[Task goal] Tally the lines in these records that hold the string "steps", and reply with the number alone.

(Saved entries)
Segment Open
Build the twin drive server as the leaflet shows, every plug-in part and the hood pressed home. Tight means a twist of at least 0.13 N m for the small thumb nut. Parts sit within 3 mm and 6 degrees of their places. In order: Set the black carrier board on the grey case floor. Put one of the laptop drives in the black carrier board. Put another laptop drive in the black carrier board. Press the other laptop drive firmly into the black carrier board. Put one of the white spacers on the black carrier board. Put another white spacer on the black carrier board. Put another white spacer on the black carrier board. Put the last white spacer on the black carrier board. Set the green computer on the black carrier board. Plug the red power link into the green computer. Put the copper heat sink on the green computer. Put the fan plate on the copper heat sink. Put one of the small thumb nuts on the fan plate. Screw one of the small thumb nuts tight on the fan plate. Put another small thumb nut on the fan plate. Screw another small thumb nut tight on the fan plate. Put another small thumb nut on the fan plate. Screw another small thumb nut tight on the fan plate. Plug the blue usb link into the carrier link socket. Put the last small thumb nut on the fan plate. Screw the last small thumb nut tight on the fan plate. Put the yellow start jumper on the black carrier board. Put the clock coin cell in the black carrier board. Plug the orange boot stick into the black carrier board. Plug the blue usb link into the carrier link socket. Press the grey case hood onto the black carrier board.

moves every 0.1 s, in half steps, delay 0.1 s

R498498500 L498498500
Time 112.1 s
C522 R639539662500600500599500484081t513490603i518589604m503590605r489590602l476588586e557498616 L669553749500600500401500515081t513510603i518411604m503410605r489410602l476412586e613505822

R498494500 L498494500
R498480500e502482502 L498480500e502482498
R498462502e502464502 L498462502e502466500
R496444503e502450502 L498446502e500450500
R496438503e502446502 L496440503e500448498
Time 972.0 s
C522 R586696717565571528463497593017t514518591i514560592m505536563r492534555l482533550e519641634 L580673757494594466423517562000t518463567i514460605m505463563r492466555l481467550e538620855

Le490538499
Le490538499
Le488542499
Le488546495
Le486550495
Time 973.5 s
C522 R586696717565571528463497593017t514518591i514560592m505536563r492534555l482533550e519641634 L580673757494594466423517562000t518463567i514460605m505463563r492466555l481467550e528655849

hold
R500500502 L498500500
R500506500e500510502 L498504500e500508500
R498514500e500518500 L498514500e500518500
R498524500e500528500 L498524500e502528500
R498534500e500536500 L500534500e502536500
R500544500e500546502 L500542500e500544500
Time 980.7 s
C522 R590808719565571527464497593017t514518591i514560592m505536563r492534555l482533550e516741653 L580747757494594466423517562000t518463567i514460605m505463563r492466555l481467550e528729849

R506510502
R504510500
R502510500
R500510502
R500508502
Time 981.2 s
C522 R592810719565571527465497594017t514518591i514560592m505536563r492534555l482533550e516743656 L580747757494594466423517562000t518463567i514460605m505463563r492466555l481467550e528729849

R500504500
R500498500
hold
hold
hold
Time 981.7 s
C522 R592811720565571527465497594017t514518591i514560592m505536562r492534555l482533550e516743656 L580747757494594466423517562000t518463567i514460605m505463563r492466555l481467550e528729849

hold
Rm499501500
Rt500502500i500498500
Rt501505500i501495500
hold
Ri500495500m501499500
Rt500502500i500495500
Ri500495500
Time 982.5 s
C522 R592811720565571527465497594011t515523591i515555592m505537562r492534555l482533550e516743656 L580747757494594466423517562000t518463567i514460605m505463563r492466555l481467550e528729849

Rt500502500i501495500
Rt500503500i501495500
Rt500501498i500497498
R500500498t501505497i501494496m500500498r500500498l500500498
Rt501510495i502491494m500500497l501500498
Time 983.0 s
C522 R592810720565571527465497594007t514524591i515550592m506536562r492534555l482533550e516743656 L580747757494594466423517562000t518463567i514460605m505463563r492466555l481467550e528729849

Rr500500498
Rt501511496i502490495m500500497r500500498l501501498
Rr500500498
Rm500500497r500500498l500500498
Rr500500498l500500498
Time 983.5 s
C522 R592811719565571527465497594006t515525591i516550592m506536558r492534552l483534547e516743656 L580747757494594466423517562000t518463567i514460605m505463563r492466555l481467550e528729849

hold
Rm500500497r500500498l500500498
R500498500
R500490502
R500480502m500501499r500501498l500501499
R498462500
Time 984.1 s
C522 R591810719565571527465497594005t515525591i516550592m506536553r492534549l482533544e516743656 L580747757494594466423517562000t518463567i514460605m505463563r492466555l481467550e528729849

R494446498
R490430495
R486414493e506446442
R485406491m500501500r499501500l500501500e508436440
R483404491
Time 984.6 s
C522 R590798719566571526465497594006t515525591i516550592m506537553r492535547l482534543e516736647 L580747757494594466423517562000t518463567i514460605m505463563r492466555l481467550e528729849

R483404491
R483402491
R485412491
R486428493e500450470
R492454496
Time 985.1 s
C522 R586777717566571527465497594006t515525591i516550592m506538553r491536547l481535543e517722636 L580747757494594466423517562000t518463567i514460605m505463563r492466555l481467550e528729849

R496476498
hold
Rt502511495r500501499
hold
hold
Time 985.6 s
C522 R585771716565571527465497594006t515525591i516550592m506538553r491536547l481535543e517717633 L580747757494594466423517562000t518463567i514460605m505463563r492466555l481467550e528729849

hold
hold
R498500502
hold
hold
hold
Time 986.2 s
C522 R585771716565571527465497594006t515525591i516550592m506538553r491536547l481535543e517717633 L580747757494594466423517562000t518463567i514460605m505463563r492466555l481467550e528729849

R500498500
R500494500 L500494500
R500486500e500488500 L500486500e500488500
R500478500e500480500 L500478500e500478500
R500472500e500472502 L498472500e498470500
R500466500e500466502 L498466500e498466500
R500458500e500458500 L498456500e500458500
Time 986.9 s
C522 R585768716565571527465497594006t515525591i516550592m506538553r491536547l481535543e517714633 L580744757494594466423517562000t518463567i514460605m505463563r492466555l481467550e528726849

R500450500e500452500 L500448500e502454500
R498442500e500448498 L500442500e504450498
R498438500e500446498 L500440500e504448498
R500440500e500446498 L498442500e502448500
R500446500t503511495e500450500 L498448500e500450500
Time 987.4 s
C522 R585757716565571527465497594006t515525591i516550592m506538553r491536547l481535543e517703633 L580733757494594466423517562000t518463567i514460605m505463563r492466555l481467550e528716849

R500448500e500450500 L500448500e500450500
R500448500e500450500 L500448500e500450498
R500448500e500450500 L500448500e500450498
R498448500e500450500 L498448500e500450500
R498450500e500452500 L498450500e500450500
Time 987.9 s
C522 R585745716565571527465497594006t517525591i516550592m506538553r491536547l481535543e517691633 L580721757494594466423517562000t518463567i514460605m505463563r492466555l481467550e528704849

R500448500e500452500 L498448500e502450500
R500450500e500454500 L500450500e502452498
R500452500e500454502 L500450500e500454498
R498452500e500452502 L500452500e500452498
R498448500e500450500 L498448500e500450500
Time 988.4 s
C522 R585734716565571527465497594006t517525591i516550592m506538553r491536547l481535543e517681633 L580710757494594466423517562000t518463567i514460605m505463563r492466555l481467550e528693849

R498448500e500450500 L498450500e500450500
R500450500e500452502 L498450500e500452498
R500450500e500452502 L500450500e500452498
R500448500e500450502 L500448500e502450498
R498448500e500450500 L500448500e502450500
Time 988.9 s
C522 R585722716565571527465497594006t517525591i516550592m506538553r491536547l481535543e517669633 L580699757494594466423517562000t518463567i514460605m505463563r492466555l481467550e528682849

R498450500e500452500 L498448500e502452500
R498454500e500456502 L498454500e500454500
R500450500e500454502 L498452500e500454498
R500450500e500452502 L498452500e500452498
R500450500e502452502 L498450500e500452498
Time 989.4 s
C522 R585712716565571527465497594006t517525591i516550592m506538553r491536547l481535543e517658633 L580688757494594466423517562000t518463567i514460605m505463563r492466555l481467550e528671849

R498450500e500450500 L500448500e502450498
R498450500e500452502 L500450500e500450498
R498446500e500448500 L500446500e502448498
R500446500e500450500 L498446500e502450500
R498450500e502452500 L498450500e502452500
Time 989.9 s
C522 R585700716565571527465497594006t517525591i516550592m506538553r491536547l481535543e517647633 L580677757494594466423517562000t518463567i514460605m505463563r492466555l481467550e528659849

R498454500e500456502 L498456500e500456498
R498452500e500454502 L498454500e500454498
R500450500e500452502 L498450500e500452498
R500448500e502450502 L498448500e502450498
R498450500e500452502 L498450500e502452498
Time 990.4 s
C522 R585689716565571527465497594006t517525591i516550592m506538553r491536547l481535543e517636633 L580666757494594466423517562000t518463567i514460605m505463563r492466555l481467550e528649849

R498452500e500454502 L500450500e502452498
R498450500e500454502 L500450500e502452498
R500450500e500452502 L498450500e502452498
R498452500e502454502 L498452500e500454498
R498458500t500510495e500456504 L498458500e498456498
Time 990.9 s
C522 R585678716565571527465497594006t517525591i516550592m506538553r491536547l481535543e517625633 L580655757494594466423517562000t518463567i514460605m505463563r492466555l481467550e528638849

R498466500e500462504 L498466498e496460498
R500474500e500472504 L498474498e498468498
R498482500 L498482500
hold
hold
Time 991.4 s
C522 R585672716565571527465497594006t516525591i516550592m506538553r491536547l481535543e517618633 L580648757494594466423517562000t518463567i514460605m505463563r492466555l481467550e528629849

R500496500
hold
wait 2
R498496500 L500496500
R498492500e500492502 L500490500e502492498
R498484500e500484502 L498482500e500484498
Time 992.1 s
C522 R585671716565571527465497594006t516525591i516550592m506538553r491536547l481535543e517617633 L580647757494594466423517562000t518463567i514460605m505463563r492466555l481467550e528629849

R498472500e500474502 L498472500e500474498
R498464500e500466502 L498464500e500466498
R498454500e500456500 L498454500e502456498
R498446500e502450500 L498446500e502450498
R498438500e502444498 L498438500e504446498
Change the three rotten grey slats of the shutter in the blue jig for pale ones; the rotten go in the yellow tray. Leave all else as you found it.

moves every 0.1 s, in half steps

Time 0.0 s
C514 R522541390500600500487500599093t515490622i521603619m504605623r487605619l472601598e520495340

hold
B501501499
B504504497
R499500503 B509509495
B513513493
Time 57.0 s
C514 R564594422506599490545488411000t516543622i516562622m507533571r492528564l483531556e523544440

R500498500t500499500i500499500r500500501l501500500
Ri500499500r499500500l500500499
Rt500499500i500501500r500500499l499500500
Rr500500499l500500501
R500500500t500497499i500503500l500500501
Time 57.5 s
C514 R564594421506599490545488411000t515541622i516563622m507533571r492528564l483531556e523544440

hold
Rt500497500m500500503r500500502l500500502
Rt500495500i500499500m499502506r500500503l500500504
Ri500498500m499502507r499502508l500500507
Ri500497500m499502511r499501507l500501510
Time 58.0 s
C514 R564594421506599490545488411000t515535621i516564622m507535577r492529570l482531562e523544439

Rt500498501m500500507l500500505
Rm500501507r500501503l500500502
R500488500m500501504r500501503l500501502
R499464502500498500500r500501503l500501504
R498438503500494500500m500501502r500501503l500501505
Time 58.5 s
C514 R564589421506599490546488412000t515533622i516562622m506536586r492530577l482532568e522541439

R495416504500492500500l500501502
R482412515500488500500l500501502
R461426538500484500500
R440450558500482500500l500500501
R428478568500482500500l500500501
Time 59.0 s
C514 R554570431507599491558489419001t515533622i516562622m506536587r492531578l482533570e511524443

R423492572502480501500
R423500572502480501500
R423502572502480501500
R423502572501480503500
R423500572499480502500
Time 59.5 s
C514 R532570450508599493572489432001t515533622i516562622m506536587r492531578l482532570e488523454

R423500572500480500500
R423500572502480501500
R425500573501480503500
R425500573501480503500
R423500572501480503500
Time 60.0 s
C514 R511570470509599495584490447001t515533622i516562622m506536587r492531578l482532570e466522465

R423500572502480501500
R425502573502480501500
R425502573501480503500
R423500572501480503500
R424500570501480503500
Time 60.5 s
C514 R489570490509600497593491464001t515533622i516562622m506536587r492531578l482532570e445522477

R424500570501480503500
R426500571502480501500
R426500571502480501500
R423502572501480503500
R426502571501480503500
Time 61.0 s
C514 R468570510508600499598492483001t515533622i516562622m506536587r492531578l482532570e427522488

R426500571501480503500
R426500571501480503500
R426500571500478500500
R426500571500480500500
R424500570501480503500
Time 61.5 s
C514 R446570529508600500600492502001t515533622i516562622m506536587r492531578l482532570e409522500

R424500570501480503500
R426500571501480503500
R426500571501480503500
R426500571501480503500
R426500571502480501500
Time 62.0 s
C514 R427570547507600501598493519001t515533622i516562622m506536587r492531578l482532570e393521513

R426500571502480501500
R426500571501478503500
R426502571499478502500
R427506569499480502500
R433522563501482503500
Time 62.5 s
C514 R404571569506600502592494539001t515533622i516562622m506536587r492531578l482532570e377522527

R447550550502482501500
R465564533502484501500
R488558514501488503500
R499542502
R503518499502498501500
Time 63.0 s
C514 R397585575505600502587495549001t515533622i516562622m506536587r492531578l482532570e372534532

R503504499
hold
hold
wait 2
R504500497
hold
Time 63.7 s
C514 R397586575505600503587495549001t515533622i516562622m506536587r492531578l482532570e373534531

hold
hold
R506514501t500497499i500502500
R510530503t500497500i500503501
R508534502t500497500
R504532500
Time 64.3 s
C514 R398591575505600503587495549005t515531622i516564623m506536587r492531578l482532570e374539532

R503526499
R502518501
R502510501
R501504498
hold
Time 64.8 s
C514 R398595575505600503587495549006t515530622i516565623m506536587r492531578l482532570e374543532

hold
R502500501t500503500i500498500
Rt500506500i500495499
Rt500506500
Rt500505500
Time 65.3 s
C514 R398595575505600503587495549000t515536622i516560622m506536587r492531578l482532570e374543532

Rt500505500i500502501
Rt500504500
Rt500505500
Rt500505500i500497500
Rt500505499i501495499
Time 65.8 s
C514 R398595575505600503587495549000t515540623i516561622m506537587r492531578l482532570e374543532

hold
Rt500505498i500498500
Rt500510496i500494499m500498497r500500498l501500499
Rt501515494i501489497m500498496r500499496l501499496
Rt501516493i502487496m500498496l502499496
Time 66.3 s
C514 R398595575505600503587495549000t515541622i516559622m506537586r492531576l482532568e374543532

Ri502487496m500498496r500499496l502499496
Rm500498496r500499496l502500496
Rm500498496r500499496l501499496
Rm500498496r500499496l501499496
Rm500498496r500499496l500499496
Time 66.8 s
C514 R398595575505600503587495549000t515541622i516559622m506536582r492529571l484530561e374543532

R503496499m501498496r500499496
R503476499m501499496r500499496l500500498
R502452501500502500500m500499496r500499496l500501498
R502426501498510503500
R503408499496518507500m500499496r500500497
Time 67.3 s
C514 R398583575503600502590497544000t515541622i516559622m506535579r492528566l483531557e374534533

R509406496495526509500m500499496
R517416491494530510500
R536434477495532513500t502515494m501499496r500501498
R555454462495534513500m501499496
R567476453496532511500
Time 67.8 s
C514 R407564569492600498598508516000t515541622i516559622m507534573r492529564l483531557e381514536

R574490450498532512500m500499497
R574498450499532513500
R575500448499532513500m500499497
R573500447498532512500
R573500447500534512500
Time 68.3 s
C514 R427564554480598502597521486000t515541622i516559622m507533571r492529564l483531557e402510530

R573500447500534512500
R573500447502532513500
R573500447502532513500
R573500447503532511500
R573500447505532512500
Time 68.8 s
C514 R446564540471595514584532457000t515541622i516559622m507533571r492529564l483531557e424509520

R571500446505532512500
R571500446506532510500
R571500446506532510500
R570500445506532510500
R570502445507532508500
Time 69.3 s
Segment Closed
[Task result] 2